D-Mart’s Radhakishan Damani buys Malabar Hill property for Rs 1,001 crore
The ground plus two storey-bungalow Madhukunj on leafy Narayan Dabholkar Marg is spread over 1.5-acre land parcel and has total built up area of around 60,000 sq ft. The market price based on the ready reckoner rate is around Rs 724 crore.
The deal was registered earlier this week and Damani’s family office has paid Rs 30 crore as stamp duty for the same, showed the document accessed by ET.
It could not be ascertained if the property will be redeveloped or the existing structure itself will be used by the family as its residence.
ET’s email query to Damani remained unanswered until the time of going to press.
This is the third large property transaction executed by Damani in the last two months. On Thursday, ET broke the story that Damani’s family office has purchased an 8-acre land parcel in Thane from Mondelez India, formerly Cadbury India, for nearly Rs 250 crore.

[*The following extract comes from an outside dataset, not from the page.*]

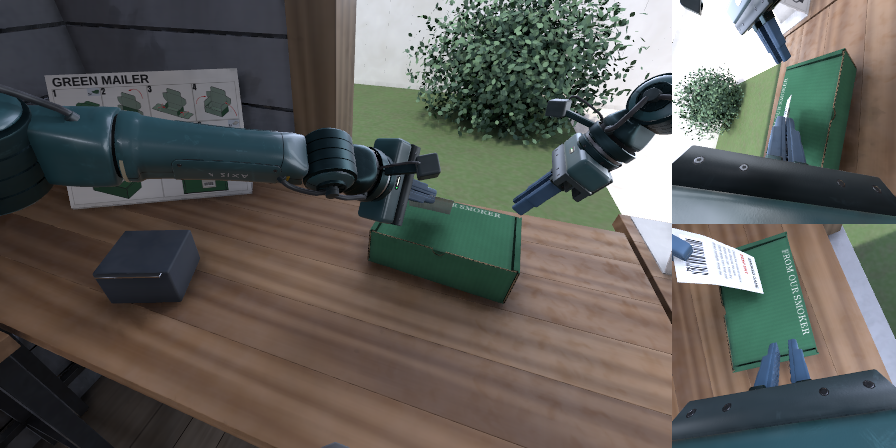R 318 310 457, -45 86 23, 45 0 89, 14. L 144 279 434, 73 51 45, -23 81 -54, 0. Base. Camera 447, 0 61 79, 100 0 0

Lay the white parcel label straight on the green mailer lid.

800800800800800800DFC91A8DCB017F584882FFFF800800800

ET had also reported on March 19 that Damani’s retail chain DMart has bought two floors spread over 39,000 sq ft in realty developer Wadhwa Group’s under-construction project, The Epicenter, in the Chembur suburbs of Mumbai for more than Rs 113 crore.

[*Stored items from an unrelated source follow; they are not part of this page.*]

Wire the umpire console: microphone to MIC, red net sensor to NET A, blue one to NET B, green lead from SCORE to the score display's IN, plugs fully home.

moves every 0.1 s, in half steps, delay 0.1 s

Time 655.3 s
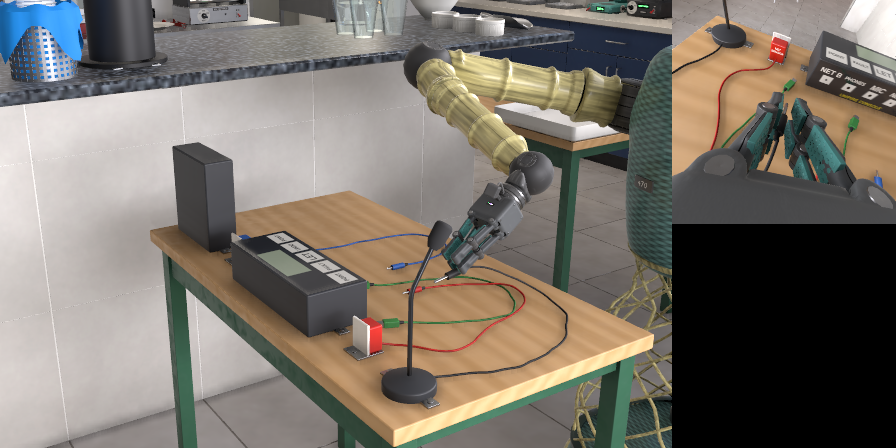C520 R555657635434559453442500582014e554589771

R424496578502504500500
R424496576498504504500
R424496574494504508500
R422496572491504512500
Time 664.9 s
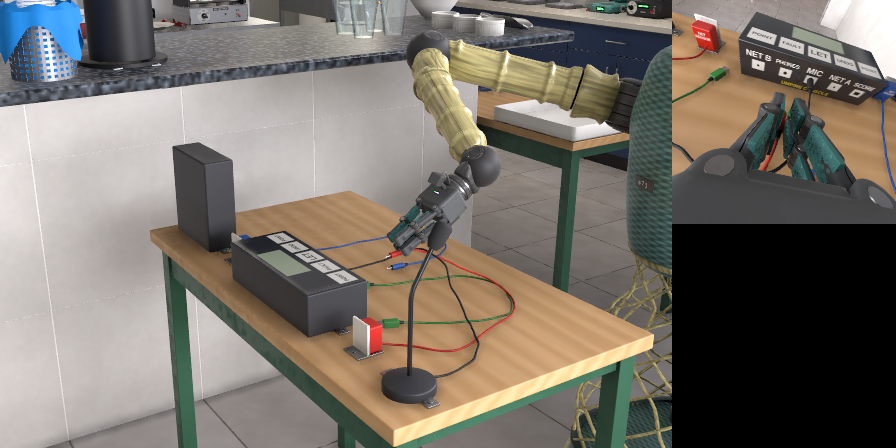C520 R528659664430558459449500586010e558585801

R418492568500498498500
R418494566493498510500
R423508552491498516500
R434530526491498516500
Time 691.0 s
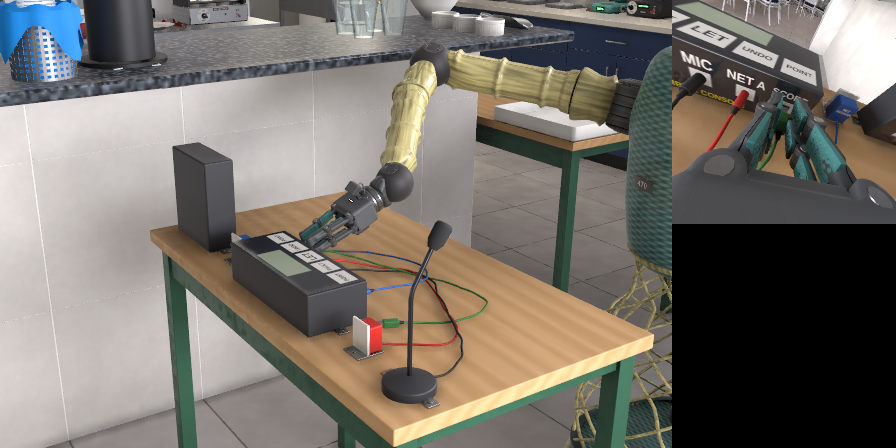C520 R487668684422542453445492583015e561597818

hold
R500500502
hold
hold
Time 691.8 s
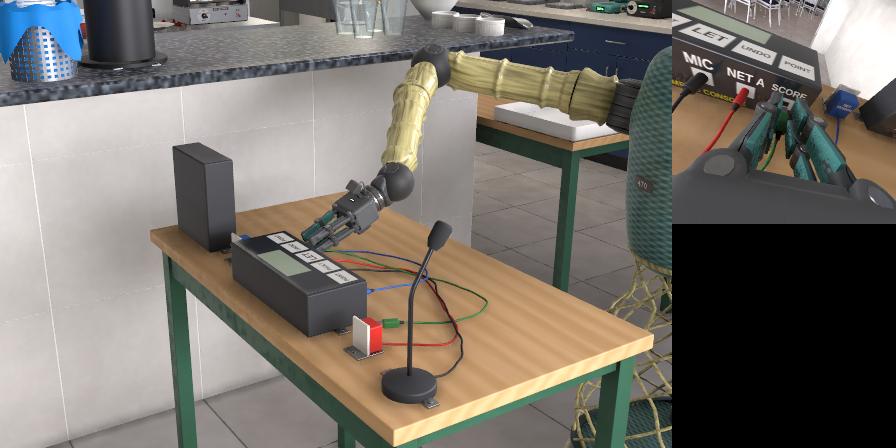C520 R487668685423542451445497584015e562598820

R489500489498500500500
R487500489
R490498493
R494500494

Over the past few years, several bungalows in south Mumbai’s toniest localities of Carmichael Road, Altamount Road, Nepean Sea Road and Malabar Hill have made way for luxury skyscrapers. Several industrialists and India’s uber rich have also been buying bungalows for their personal use in the billionaires’ district.
In 2015, industrialist Kumar Mangalam Birla emerged as the highest bidder for the sea-facing, 30,000-sq-ft Jatia House in Malabar Hill. The Aditya Birla Group chairman paid Rs 425 crore for the property, making it the most expensive bungalow deal ever in India then, surpassing the Rs 400 crore, Maheshwari House transaction of 2012.
Soon after, Cyrus Poonawalla, chairman of the Poonawalla Group, emerged as the highest bidder for the US Consulate’s Lincoln House at Breach Candy for Rs 750 crore, making it the costliest transaction for a house. In 2014, the Godrej family acquired Mehrangir, the Malabar Hill house of Homi Bhabha, father of India’s nuclear programme, for Rs 372 crore.